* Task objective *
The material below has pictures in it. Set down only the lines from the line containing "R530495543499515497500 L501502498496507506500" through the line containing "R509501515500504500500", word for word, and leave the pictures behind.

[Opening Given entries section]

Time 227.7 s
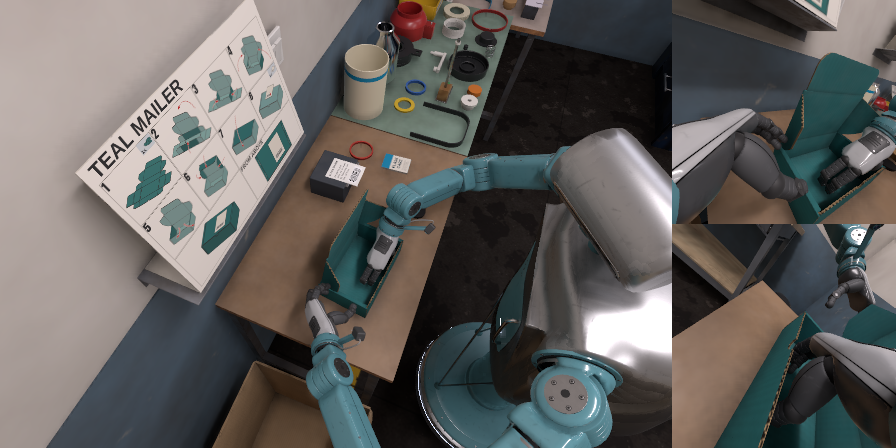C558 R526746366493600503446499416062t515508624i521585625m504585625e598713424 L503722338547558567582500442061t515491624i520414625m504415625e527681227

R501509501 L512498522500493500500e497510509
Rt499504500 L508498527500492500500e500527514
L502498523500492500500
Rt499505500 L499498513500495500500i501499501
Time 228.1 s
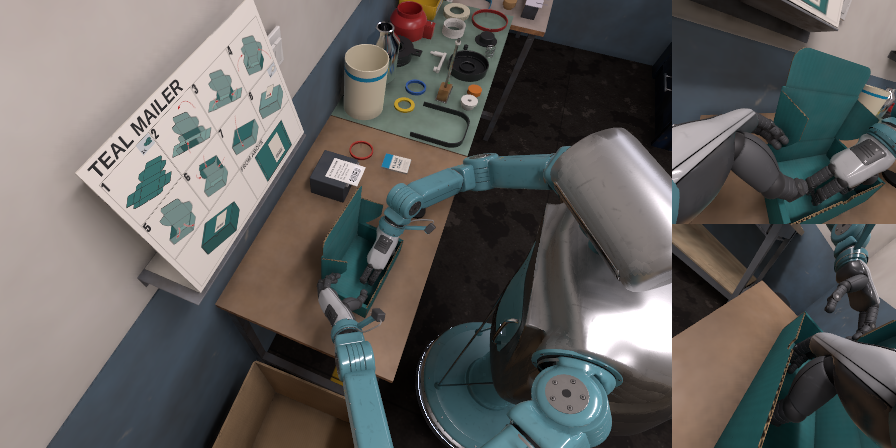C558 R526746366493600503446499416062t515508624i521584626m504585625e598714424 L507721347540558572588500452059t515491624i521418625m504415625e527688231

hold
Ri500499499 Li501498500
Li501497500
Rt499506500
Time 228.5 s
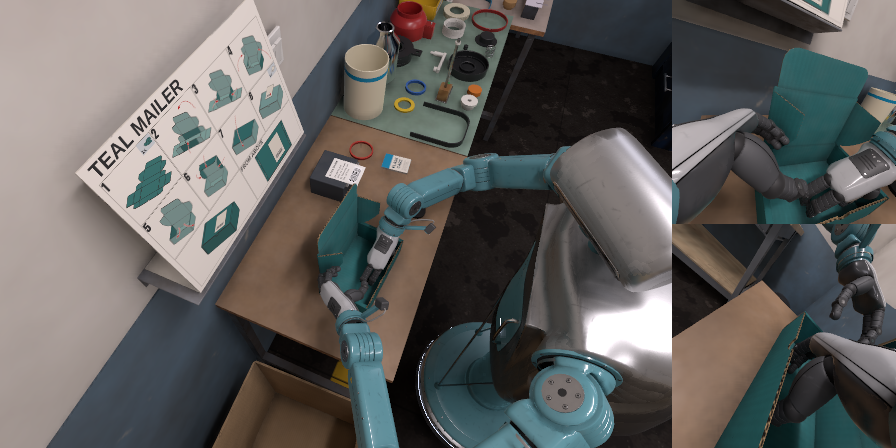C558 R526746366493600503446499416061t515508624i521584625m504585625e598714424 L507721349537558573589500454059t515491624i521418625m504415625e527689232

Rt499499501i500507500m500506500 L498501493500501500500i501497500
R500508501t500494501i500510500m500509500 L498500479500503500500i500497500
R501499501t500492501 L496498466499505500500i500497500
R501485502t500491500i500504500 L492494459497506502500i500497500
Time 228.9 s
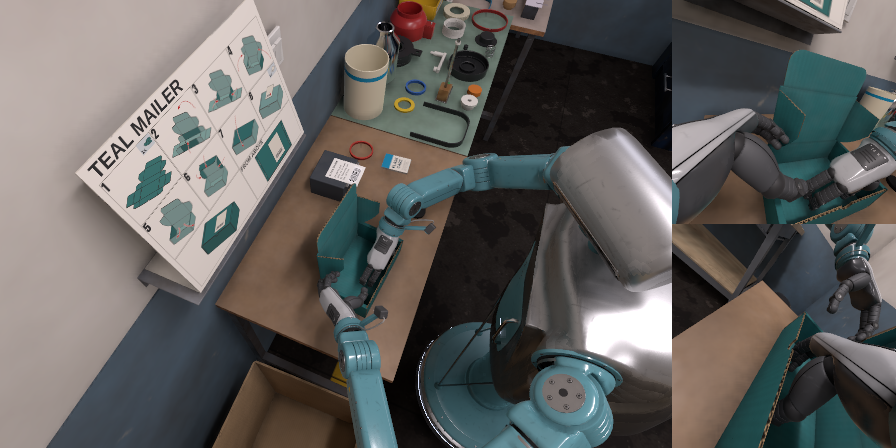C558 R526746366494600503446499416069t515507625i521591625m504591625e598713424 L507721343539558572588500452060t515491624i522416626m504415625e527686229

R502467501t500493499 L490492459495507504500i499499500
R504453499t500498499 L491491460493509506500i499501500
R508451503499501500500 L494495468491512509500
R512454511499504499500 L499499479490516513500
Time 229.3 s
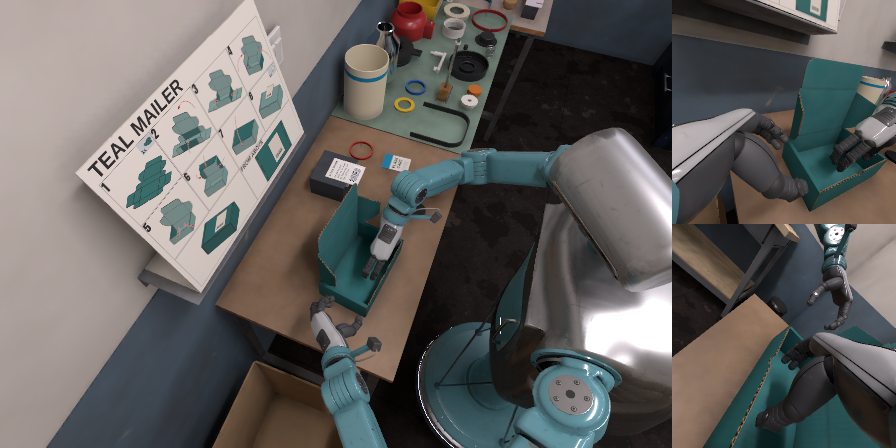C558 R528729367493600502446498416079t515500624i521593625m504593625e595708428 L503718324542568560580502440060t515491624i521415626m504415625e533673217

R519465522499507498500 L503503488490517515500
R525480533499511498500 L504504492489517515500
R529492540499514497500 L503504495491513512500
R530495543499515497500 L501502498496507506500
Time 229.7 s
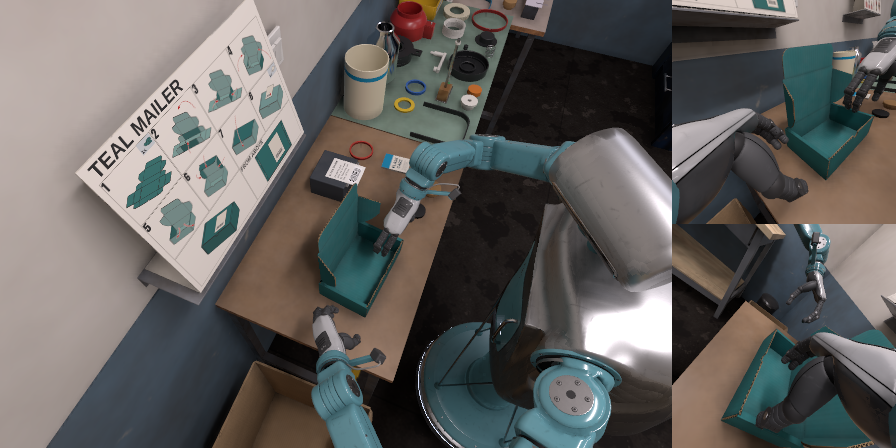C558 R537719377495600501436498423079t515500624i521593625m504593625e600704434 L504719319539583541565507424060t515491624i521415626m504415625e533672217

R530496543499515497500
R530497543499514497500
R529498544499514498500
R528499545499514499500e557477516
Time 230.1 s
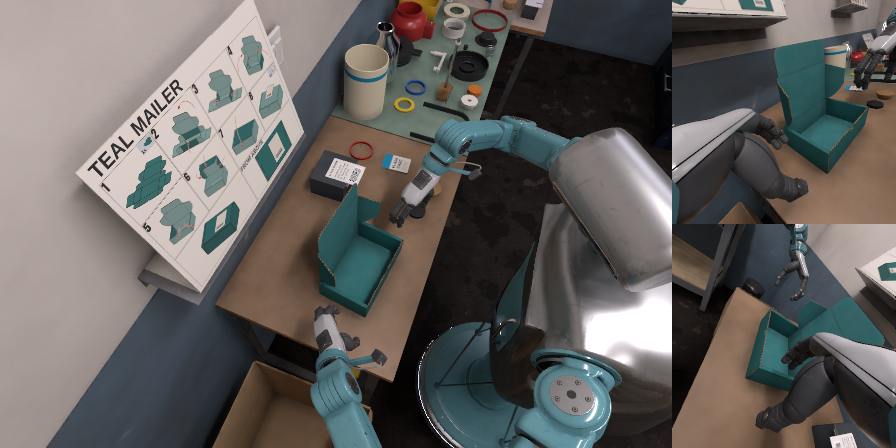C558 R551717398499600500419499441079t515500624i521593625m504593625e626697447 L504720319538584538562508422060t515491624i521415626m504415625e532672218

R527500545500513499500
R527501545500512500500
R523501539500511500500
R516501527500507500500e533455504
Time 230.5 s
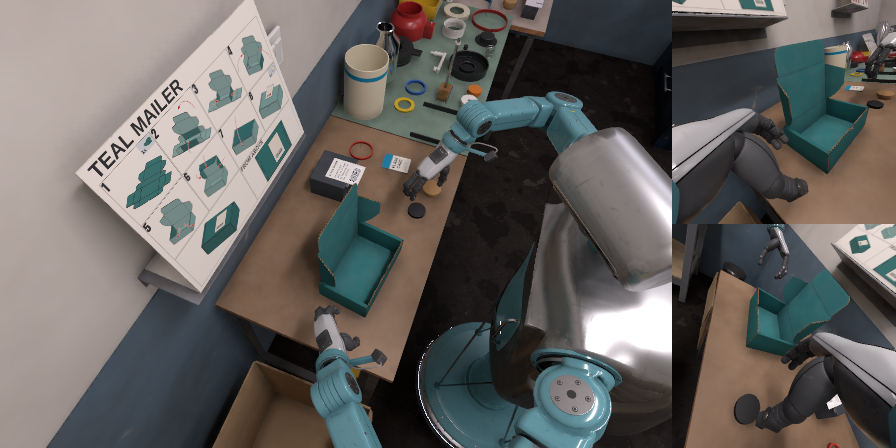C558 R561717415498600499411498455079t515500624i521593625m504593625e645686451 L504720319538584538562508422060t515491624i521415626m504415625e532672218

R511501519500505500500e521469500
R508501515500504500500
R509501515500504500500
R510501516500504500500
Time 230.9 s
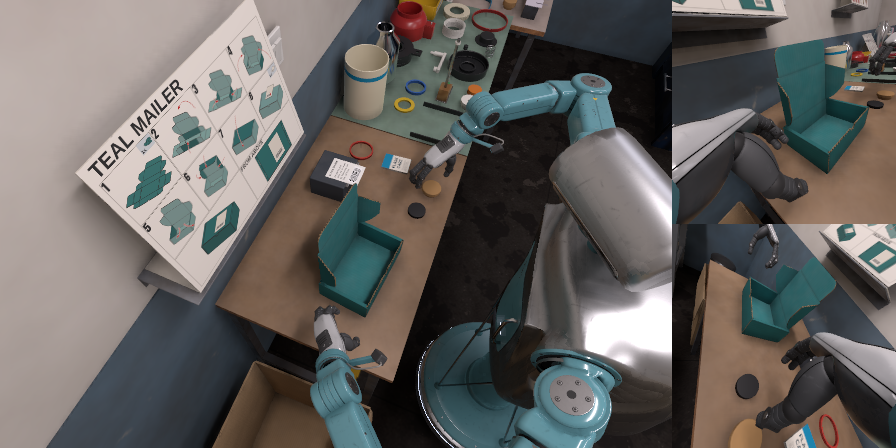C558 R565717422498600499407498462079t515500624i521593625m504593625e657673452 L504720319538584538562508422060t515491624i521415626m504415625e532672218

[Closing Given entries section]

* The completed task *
R530495543499515497500 L501502498496507506500
Time 229.7 s
C558 R537719377495600501436498423079t515500624i521593625m504593625e600704434 L504719319539583541565507424060t515491624i521415626m504415625e533672217

R530496543499515497500
R530497543499514497500
R529498544499514498500
R528499545499514499500e557477516
Time 230.1 s
C558 R551717398499600500419499441079t515500624i521593625m504593625e626697447 L504720319538584538562508422060t515491624i521415626m504415625e532672218

R527500545500513499500
R527501545500512500500
R523501539500511500500
R516501527500507500500e533455504
Time 230.5 s
C558 R561717415498600499411498455079t515500624i521593625m504593625e645686451 L504720319538584538562508422060t515491624i521415626m504415625e532672218

R511501519500505500500e521469500
R508501515500504500500
R509501515500504500500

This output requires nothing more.